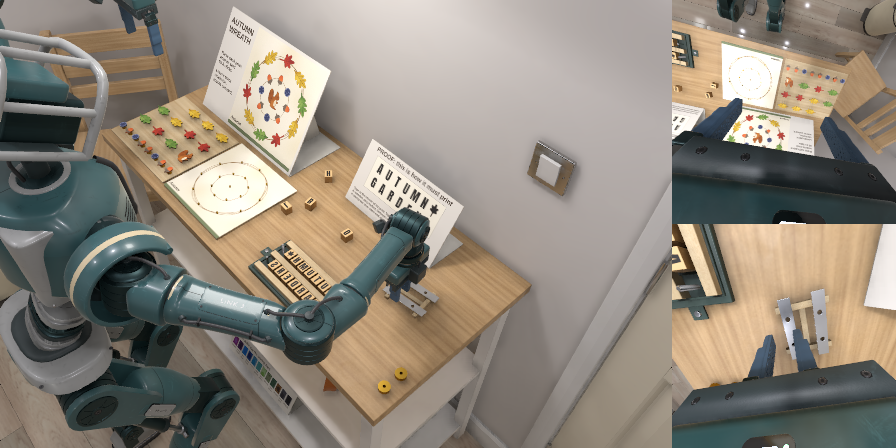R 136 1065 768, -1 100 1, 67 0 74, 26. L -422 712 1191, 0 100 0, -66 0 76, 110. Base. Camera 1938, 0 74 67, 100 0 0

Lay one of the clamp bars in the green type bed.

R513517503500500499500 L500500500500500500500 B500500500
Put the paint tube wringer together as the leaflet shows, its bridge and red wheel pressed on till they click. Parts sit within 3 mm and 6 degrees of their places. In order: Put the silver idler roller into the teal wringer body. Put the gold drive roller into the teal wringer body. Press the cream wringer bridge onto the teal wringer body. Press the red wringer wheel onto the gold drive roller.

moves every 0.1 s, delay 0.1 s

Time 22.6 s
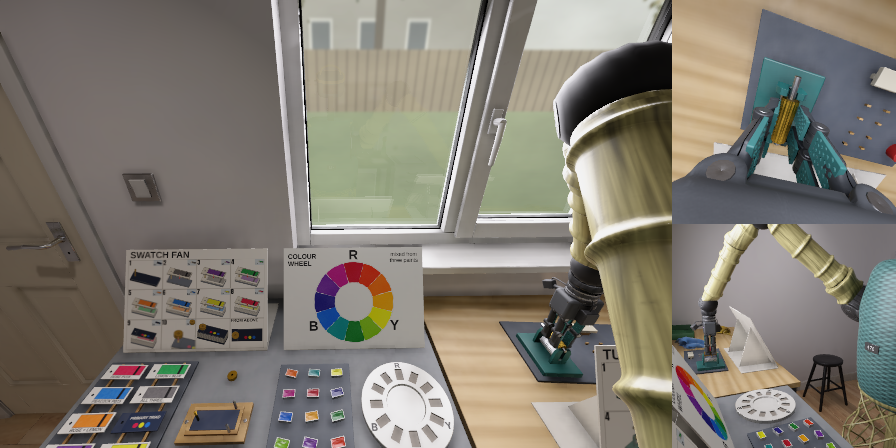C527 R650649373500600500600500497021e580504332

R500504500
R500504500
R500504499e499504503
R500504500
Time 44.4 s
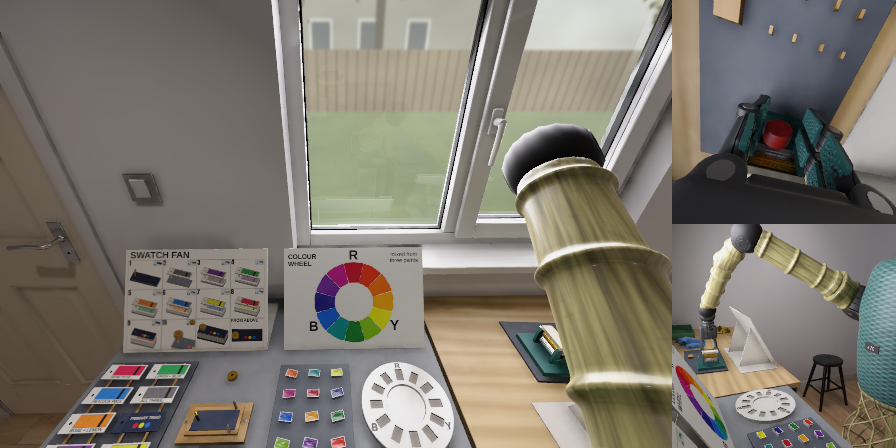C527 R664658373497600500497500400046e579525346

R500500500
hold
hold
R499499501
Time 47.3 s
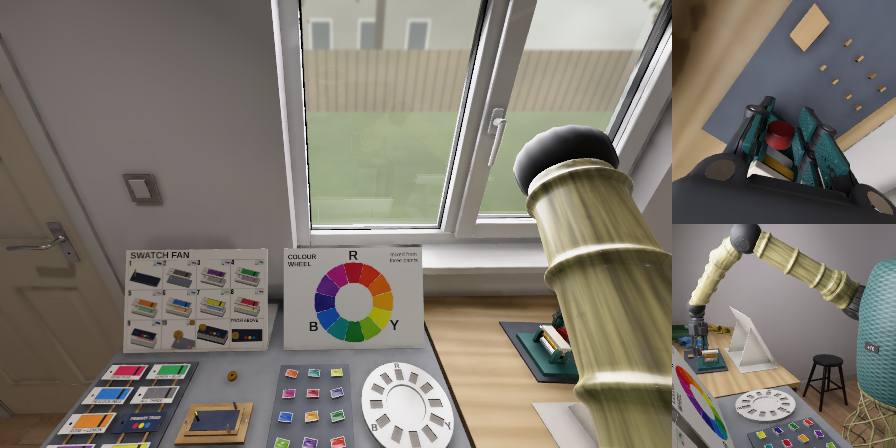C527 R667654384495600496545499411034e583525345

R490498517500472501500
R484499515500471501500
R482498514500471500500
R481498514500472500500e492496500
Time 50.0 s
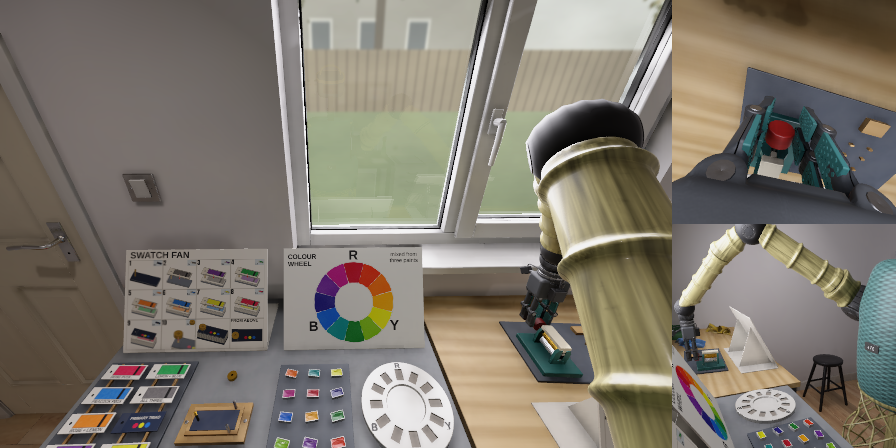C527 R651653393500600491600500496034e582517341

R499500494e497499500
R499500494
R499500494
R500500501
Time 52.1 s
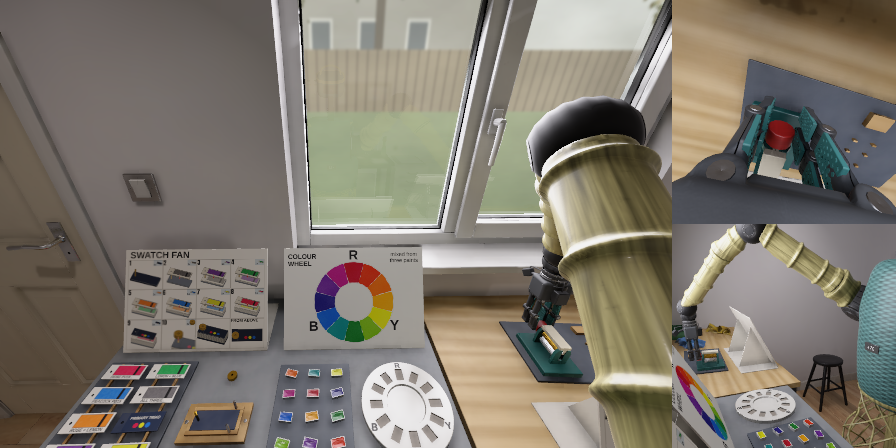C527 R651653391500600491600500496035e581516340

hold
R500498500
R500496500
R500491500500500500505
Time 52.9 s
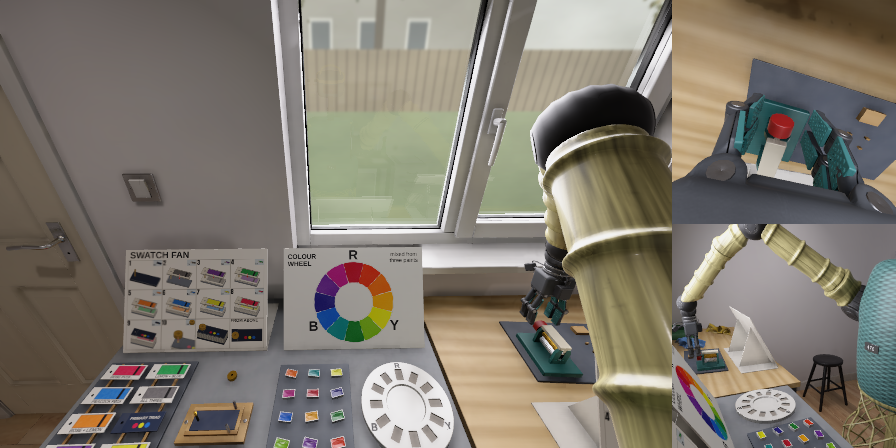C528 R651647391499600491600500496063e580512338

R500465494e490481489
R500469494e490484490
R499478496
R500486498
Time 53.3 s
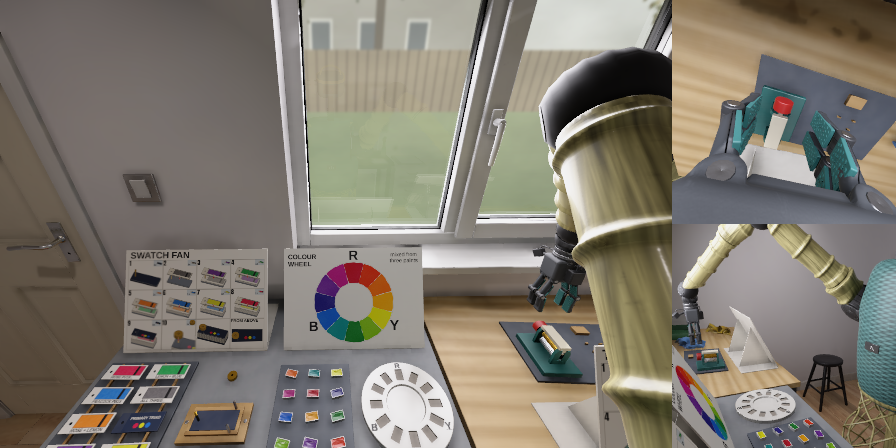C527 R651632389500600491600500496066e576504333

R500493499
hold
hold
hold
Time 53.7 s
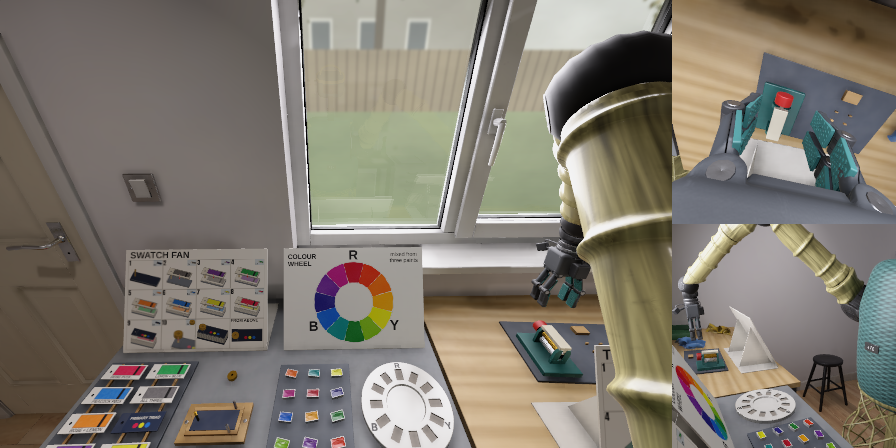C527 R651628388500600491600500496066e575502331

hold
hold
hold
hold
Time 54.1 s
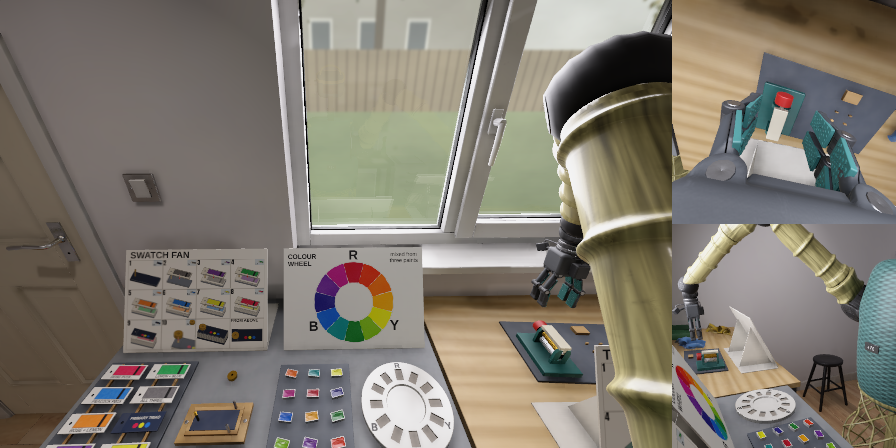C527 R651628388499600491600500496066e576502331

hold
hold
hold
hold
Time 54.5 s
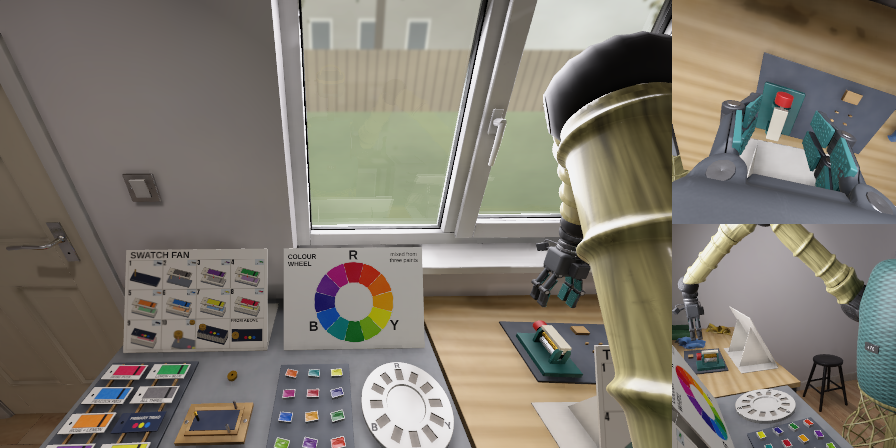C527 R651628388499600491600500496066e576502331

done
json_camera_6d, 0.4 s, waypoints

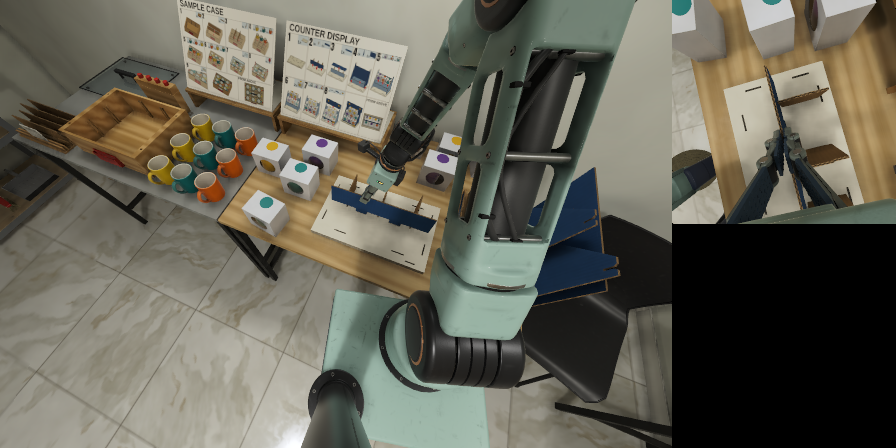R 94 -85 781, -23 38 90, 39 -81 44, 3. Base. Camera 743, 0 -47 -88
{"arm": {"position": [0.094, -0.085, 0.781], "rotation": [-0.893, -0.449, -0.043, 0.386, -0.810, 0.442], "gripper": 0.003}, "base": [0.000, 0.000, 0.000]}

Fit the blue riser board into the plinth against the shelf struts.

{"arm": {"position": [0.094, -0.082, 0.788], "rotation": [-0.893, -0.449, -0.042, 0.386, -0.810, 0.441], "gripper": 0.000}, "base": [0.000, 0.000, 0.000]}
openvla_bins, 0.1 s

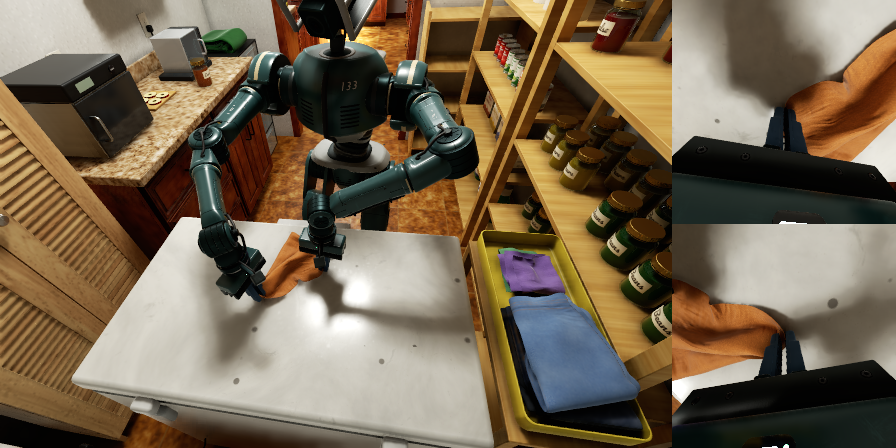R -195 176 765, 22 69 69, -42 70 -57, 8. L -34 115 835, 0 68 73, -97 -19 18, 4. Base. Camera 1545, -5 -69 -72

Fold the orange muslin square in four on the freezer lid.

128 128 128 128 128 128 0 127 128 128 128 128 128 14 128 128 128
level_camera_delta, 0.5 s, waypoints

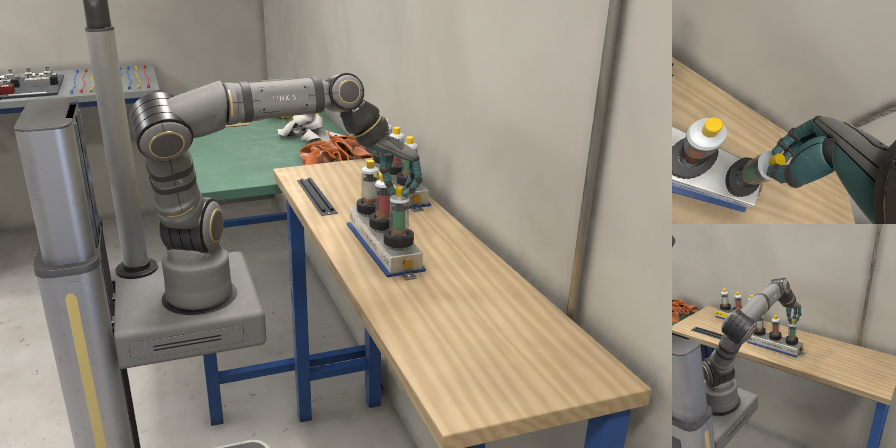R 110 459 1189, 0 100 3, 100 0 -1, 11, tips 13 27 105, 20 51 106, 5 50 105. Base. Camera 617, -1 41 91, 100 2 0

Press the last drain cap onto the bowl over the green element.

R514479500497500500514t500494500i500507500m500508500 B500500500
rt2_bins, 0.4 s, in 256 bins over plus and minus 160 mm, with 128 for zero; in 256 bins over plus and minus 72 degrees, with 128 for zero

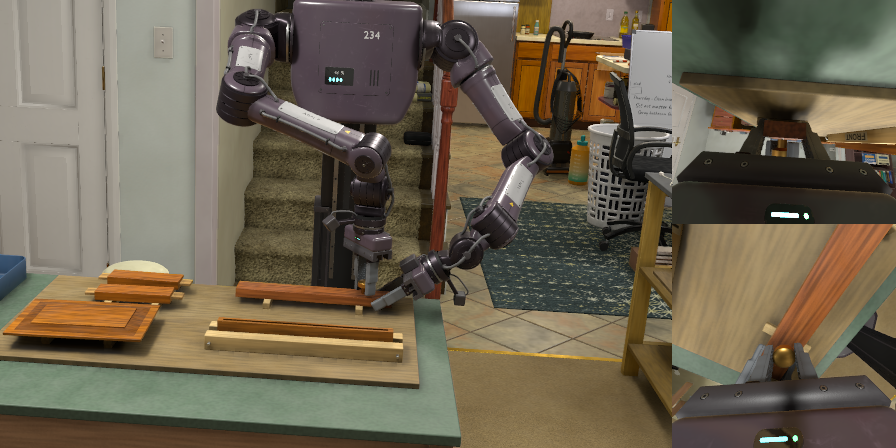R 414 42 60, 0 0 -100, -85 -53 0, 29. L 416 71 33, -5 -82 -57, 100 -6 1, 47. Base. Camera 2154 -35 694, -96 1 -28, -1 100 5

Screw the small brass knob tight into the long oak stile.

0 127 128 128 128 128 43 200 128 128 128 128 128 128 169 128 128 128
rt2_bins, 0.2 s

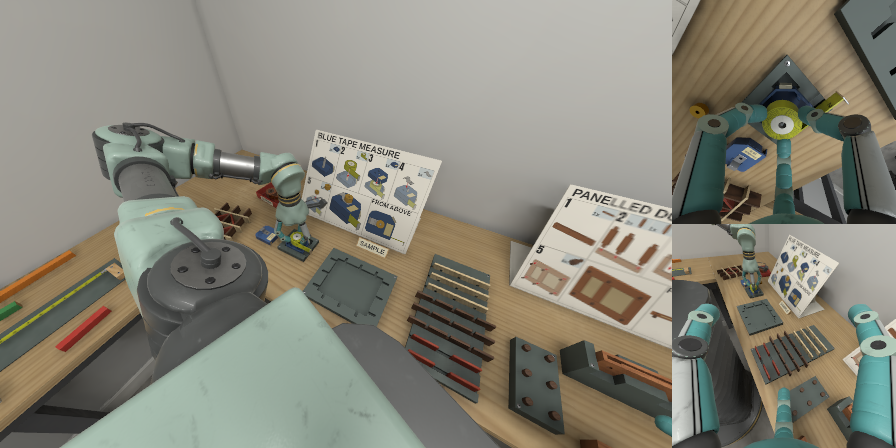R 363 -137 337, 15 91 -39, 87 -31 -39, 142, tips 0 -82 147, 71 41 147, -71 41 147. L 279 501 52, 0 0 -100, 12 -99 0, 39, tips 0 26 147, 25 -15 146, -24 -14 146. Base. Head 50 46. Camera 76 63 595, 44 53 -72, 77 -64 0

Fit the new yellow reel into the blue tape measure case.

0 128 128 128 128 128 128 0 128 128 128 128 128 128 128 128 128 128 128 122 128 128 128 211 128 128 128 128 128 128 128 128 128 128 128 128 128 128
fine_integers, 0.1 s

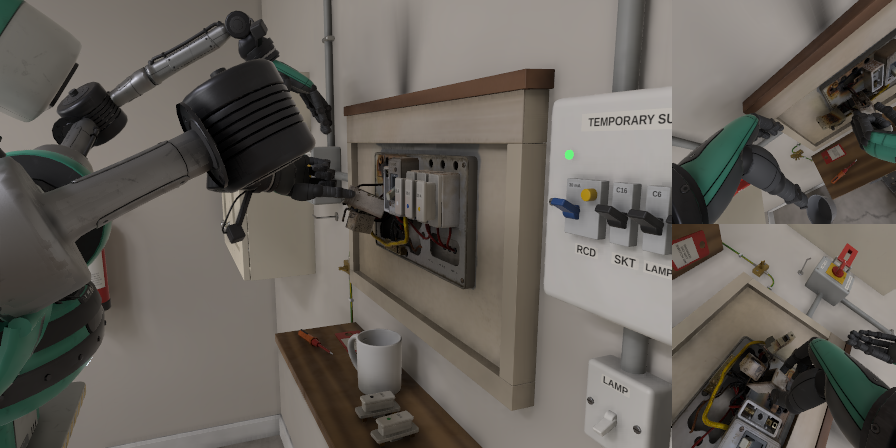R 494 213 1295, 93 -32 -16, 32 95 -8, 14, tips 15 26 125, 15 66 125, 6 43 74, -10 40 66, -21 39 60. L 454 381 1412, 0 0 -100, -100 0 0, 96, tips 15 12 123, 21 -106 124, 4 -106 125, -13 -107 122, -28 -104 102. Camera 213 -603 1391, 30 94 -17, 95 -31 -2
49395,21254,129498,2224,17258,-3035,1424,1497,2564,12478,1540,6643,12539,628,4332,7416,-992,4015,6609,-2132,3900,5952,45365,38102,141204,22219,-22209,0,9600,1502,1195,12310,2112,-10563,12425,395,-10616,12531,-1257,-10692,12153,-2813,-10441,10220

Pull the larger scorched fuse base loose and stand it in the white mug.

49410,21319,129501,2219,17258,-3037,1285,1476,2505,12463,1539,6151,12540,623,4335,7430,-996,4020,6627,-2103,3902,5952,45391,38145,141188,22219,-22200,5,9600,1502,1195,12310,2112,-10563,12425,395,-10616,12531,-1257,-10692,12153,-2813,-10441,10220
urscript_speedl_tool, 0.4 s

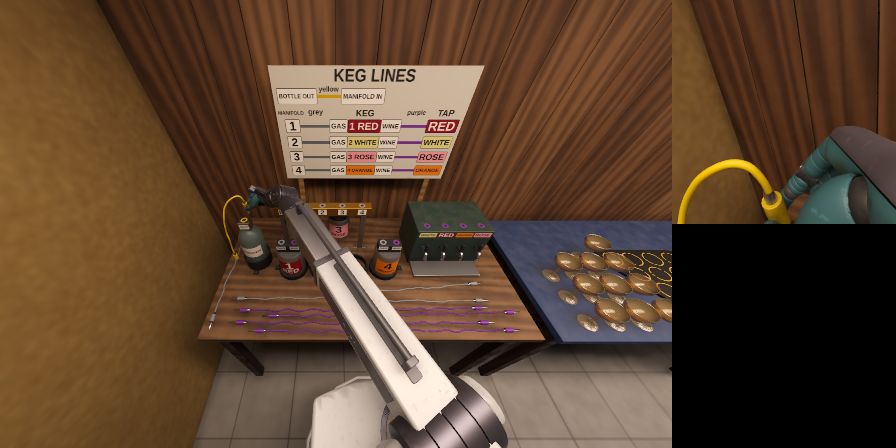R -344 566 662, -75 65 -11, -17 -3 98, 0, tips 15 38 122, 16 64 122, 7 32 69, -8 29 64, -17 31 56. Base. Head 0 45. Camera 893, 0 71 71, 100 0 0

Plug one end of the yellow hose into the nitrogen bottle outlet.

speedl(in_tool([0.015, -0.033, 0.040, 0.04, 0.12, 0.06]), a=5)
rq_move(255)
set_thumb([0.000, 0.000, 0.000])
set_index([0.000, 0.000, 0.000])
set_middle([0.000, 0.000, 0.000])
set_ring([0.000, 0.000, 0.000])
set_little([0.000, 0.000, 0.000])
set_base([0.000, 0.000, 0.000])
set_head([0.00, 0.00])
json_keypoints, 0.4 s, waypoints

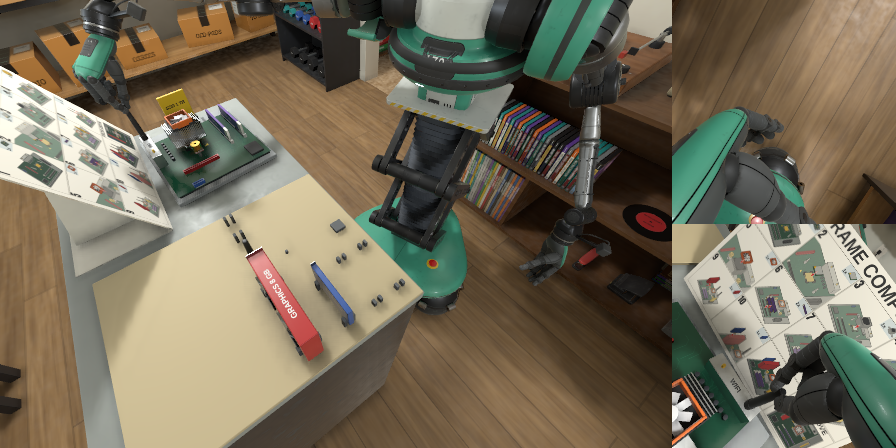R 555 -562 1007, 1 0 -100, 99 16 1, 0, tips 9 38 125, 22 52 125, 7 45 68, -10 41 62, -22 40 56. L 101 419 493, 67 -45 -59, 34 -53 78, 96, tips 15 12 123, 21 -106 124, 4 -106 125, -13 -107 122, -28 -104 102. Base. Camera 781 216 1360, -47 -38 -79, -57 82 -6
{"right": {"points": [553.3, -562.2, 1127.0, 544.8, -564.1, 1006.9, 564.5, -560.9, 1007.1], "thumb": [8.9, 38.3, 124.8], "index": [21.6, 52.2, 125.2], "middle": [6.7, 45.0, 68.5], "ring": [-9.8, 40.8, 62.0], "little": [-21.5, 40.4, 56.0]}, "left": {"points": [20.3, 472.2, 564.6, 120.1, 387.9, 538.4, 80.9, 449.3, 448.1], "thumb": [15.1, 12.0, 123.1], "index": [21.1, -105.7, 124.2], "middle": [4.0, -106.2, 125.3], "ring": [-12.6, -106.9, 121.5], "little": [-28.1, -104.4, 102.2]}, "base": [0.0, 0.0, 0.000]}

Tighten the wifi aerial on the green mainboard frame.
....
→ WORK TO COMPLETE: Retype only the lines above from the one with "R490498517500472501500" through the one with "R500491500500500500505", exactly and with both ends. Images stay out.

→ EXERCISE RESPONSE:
R490498517500472501500
R484499515500471501500
R482498514500471500500
R481498514500472500500e492496500
Time 50.0 s
C527 R651653393500600491600500496034e582517341

R499500494e497499500
R499500494
R499500494
R500500501
Time 52.1 s
C527 R651653391500600491600500496035e581516340

hold
R500498500
R500496500
R500491500500500500505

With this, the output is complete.